Они бродили по заснеженным улочкам поселка, вглядываясь в желтые огни, вслушиваясь в тревожный гуд проводов. Когда наступило время отбоя и Фотьке полагалось возвратиться в госпиталь, Зина сказала ему просто: «Нет. Сегодня ночуешь у меня».
…В первый раз за все годы войны заплакал сержант Журавлев, переступив порог родной горницы и увидев лицо матери. Она лежала под теплым лоскутным одеялом. Сержант уронил вещмешок, опустился на колени у деревянной кровати.
— Фотинька, сыночек, — шептала мать. — Заждалась я тебя, красное мое солнышко.
— Ничего, мама, ничего. Сейчас жить будем.
Начал Фотька с того, что пошел к председателю колхоза Спиридону Журавлеву (в деревне почитай все Журавлевы).
— Ты, дядя Спиридон, обязан мне как раненому фронтовику хлеба на первое время выделить, — потребовал твердо.
Но и ответ Спиридона был не менее твердым:
— Знаю все это. Но хлеба нет. Вон картошка мороженая есть, и все…
Спиридон взглянул на обгоревшие Фотькины руки и заговорил, будто оправдываясь перед ним:
— Я, Фотя, у бати твоего колхоз принимал, когда вернулся из госпиталя. Мы с ним большие друзья были… Ну, разве же я не помог бы…
И засек Фотька в глазах Спиридона смертельную усталость и отчаяние.
— Давай хотя бы картошки. Да на работу определяй, завтра же. Трактор-то какой есть?
Вечером привалила в гости Домна. В полушалке с красными цветами по черному полю, румяная.
— И с чего ты справная такая, Домнушка? — усмехнулся Фотька.
— С отрубей, да не хуже людей!
Домна размотала полушалок, сбросила шубу, крутанула жгутом черные волосы.
— Давайте приберу тут у вас да сварю чё-нибудь. Помрешь без бабы-то, солдат…
Поздно уже отужинали, вышли на кухню. Было тепло, пахло свежевымытым полом. Домна прильнула к Фотьке:
— Справная, говоришь? А я баню два раза в неделю топлю. Баней только себя и убиваю… После Прокопьевой похоронки, прости господи, тебя одного ждала… Заснет мать-то, приходи…
Домна будто обварила Фотьку своим шепотом. Закачался как хмельной, но опомнился:
— Другая у меня есть… Зина. Ты пойми.
— Где она, твоя Зинка-то? За морем? Дак чего же ты боишься?

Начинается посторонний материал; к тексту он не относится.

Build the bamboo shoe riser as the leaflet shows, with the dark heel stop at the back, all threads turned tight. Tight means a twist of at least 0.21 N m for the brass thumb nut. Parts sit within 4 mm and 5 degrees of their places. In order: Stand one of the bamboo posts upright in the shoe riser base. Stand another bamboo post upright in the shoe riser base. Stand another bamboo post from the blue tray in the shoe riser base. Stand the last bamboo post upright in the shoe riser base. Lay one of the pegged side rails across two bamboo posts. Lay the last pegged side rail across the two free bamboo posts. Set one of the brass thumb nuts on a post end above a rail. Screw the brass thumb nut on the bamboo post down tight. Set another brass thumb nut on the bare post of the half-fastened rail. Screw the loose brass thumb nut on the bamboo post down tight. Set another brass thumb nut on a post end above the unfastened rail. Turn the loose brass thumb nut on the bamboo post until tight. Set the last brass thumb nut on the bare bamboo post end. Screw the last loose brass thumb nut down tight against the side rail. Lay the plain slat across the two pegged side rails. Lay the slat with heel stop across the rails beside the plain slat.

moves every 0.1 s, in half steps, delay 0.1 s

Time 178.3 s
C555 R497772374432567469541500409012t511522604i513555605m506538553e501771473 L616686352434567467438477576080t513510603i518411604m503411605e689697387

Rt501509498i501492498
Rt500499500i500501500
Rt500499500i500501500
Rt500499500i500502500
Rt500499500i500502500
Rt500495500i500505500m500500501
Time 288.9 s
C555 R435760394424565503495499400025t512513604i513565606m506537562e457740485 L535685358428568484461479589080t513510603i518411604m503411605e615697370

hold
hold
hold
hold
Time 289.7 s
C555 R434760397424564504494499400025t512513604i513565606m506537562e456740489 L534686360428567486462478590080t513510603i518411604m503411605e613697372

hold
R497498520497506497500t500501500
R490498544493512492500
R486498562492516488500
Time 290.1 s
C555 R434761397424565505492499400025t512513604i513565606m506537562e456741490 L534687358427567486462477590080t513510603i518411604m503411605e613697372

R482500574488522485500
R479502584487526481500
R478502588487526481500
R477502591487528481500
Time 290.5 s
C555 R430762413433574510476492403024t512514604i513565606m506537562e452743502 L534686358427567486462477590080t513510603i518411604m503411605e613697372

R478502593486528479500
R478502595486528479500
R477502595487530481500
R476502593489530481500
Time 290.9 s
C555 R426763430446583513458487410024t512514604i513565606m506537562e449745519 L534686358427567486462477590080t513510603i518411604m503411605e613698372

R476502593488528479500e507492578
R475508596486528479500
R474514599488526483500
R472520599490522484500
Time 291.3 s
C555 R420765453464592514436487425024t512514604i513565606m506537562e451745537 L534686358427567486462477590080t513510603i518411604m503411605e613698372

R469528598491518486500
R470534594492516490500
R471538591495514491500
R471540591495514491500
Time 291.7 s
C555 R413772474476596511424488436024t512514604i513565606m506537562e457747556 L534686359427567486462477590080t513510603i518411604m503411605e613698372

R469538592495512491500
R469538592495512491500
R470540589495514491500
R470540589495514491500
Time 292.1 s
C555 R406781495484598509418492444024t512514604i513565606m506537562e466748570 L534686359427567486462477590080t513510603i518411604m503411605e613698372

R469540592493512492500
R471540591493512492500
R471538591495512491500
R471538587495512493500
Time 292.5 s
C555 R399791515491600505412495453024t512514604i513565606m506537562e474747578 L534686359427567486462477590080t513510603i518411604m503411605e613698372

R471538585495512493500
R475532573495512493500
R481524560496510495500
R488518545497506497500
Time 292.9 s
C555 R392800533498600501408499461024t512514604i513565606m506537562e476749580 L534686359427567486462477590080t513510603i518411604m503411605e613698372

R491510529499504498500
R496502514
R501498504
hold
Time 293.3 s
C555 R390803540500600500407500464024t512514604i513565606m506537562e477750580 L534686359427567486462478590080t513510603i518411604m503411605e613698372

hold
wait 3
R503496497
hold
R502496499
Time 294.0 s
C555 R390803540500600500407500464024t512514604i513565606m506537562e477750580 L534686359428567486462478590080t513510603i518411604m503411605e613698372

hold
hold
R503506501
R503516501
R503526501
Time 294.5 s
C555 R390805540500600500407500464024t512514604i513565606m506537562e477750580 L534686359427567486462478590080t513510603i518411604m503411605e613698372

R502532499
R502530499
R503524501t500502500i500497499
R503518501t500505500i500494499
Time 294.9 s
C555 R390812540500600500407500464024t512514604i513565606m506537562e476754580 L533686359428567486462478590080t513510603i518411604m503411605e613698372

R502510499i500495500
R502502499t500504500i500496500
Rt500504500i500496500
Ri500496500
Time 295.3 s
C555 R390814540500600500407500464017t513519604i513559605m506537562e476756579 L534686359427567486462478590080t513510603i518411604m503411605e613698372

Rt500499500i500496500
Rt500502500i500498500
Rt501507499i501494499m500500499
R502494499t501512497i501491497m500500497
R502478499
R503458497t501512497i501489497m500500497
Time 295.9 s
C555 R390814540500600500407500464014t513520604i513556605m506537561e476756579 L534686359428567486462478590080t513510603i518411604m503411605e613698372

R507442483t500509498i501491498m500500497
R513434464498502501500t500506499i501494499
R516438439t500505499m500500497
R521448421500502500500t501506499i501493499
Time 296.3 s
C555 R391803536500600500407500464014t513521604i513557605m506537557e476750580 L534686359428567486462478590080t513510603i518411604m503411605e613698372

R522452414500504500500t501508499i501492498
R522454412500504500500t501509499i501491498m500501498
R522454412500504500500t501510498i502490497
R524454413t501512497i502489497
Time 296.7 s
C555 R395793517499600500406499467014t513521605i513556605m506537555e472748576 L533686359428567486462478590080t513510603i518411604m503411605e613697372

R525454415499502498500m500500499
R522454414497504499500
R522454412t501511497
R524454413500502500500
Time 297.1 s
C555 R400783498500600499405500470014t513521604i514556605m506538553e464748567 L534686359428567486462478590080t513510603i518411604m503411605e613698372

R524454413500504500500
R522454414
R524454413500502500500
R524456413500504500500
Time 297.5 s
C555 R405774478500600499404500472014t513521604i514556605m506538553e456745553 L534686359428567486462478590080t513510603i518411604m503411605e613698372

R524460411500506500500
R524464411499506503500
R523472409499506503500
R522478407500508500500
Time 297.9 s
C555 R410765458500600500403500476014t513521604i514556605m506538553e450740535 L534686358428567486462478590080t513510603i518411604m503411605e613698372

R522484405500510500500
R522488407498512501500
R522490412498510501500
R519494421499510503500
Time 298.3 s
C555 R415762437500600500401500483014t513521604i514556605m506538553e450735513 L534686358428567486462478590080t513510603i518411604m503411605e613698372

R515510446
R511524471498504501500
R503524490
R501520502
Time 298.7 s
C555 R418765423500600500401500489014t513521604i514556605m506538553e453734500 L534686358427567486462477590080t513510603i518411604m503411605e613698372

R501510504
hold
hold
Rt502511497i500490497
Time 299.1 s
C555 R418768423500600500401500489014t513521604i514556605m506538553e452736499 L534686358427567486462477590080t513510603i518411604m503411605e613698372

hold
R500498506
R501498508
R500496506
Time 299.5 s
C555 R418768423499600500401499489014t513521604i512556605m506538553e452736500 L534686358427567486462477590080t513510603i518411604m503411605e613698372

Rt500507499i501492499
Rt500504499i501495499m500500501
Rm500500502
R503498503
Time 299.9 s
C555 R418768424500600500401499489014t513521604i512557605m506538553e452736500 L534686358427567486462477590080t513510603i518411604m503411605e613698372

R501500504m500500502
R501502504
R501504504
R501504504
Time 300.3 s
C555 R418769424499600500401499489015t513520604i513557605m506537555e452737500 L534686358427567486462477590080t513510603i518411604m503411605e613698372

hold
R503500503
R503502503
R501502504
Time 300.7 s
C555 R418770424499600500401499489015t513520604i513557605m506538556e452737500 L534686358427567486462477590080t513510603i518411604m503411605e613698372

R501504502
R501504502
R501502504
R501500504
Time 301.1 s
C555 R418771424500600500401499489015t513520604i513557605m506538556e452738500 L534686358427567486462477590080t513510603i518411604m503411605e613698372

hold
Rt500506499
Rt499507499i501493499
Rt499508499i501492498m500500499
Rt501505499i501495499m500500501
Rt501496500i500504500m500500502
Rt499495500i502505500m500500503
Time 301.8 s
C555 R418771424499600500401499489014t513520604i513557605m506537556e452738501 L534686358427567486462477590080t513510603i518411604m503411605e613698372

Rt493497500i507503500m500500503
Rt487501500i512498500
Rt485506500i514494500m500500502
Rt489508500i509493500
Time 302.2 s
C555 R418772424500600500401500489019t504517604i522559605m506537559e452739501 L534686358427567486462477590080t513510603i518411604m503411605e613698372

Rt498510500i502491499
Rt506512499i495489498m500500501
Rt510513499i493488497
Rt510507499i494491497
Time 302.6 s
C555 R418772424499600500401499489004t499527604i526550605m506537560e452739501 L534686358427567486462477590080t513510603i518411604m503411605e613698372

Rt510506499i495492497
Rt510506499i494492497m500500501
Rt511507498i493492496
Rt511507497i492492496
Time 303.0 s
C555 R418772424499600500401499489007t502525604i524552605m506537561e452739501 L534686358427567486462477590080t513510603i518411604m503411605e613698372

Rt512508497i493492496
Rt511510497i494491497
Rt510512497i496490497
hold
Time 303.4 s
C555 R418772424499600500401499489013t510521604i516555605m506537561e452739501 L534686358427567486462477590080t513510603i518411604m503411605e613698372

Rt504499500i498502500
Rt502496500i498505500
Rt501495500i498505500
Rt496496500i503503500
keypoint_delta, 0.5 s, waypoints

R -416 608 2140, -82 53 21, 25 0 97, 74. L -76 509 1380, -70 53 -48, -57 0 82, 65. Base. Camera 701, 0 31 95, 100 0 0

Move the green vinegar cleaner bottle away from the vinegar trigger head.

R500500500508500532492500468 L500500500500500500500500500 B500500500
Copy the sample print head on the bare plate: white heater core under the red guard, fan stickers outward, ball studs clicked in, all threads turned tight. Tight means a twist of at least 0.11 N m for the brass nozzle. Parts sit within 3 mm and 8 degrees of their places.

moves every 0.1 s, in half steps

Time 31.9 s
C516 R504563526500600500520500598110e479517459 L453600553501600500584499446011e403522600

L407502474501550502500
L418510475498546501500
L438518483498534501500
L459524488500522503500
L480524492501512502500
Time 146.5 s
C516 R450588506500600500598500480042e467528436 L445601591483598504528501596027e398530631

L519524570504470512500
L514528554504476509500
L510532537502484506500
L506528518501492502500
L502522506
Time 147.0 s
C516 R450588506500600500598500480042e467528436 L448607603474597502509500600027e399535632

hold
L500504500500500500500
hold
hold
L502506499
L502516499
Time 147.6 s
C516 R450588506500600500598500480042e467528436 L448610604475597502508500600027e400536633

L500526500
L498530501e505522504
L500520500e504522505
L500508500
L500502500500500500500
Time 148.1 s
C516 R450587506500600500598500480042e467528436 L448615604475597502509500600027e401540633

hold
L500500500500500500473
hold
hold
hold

Фотька молчал. А Домна надернула шубу, обернула вокруг шеи платок, засмеялась:
— Говорил бы уж правду! Нестроевым, значит, приехал, Фотя!
Она хлопнула дверью так, что заходили колодины, а шапка с темным следом звезды мягко упала с гвоздя и укатилась под умывальник.
— Господи! — застонала в горнице мать. — Чё она, сдурела, ли чё ли, эк пласнула дверями-то.
Фотька вошел в горницу, подвернул коптившую лампу, спросил:
— Керосин-то есть, мама?
— Осенью Спиридон выдал всем по фляжке.
— Я письма напишу служивым.
— Пиши, Фотя.
Мать повернулась к нему лицом. Смотрела на него, своего последнего. А он писал Зине:
«Приезжай скорей. Не могу больше без тебя. Ни хлебом-солью заесть, ни ключевой водой запить, ни во сне заспать тоску мою не в силах. Приезжай!»
Трактор достался ему самый что ни на есть изношенный.
— Первенец второй пятилетки, — смеялся эмтээсовский механик. — Ну, да лучше нету — все на войну ушло.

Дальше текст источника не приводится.